“Kita tidak bisa punya industri yang maju dan ekonomi maju tanpa (ketahanan) energi,” kata Hery, Jakarta, Rabu, 26 September 2023.
Sejalan dengan cita-cita RI untuk menjadi negara maju sebelum 2045, dibutuhkan kinerja industri dan perekonomian yang baik. Sejalan dengan ini, kata Hery, diperlukan pasokan energi.
Menurut Hery, kini adalah fase Indonesia harus memanfaatkan energi yang ada secara efisien bersamaan dengan mencari alternatif sumber energi murah dan bersih. “Jadi (dekarbonisasi dan ketahanan energi) bukan merupakan suatu dilema, kita jalankan bersama-sama,” ucap Hery.
Pertamina memiliki dua strategi untuk mencapai dekarbonisasi. Pertama adalah dekarbonisasi bisnis.
“Apabila ada yang bisa kita ganti dengan semua energi terbarukan, misalnya perkantoran mulai menggunakan panel surya dan kendaraan operasional diganti ke listrik, sebagian seperti itu,” kata Hery.

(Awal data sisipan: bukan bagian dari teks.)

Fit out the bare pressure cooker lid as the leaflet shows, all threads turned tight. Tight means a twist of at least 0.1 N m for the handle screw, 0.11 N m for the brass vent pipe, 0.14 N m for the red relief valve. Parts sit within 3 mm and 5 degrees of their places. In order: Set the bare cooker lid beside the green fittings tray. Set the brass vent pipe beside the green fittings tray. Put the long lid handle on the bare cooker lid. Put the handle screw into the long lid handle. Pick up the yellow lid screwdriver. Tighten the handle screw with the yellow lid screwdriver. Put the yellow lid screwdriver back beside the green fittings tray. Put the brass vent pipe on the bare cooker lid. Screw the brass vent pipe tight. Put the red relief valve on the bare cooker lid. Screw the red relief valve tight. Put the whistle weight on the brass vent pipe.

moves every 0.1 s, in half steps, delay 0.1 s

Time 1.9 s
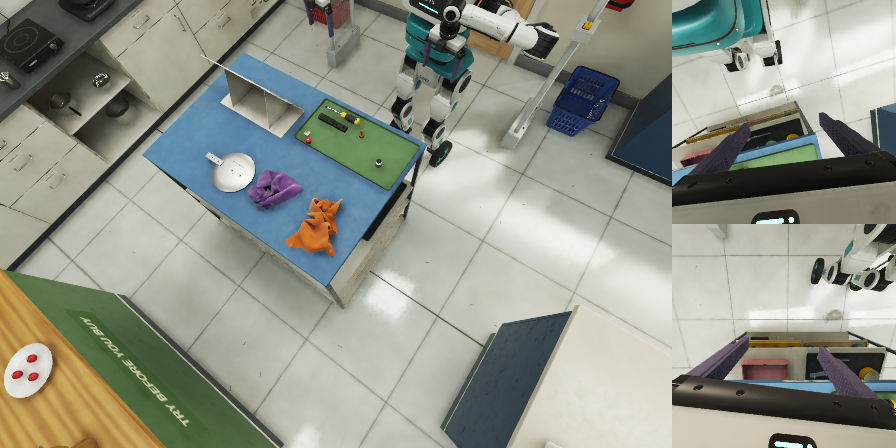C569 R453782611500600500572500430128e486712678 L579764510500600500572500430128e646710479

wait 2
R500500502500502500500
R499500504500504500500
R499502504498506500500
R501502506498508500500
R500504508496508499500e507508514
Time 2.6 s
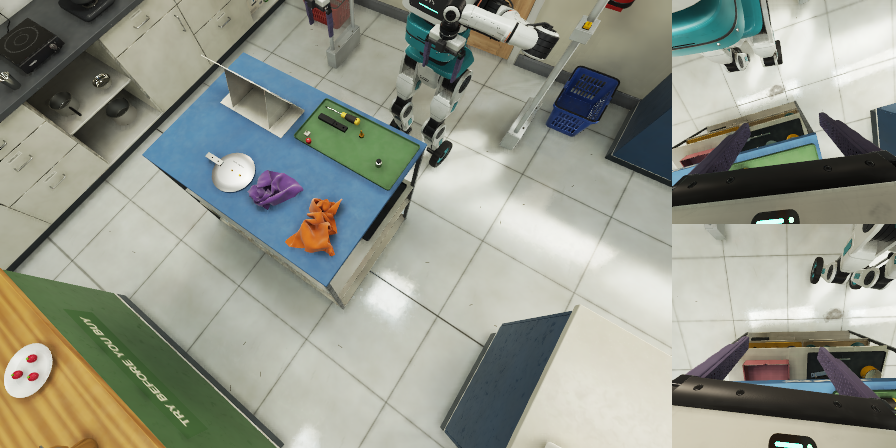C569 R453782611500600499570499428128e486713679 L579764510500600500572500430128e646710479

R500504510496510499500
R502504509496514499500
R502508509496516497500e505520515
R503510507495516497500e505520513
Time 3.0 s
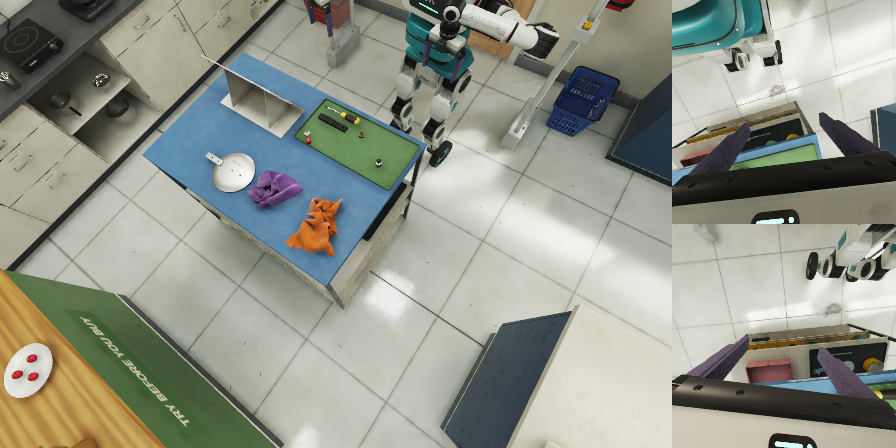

Strategi kedua, membangun bisnis hijau. Cara yang ditempuh untuk memunculkan lebih banyak usaha yang rendah emisi, ramah lingkungan, dan bisa melayani kebutuhan energi pada masa depan.
Pada dasarnya, Hery menekankan dekarbonisasi diupayakan secara bertahap. “Sampai teknologinya bisa ekonomis sehingga secara komersil juga masuk ke dunia usaha,” kata Hery.
Baca Juga: Pertamina Siap Menjadi Market Leader Perdagangan Karbon RI |
Sementara itu, Tenaga ahli SKK Migas Luky Yusgiantoro menyampaikan pihaknya berupaya mengurangi jejak karbon di dalam proses produksi migas. SKK Migas mencanangkan enam inisiatif rendah karbon untuk sektor migas pada era dekarbonisasi ini.
Enam inisiatif tersebut, yakni regulasi, pengurangan emisi fugitive, penggunaan flare, penanaman kembali hutan, teknologi penangkapan karbon (CCS/CCUS), dan manajemen energi. Perlu dilakukan pula modernisasi peralatan, pemasangan panel surya, dan gasifikasi.
Director of Technical Operations PT Migas Utama Jabar (Persero) Muhammad Sani berpendapat penggunaan bahan bakar fosil turut berdampak terhadap kondisi udara di Jakarta belakangan ini.
Di sisi lain, Sani berpendapat selama ini pengelolaan energi terus tersentralisasi alias ditentukan pemerintah pusat. “Sesuai dengan paradigma otonomi daerah, kalau kita lihat sebenarnya di daerah itu juga banyak potensi energi,” kata dia.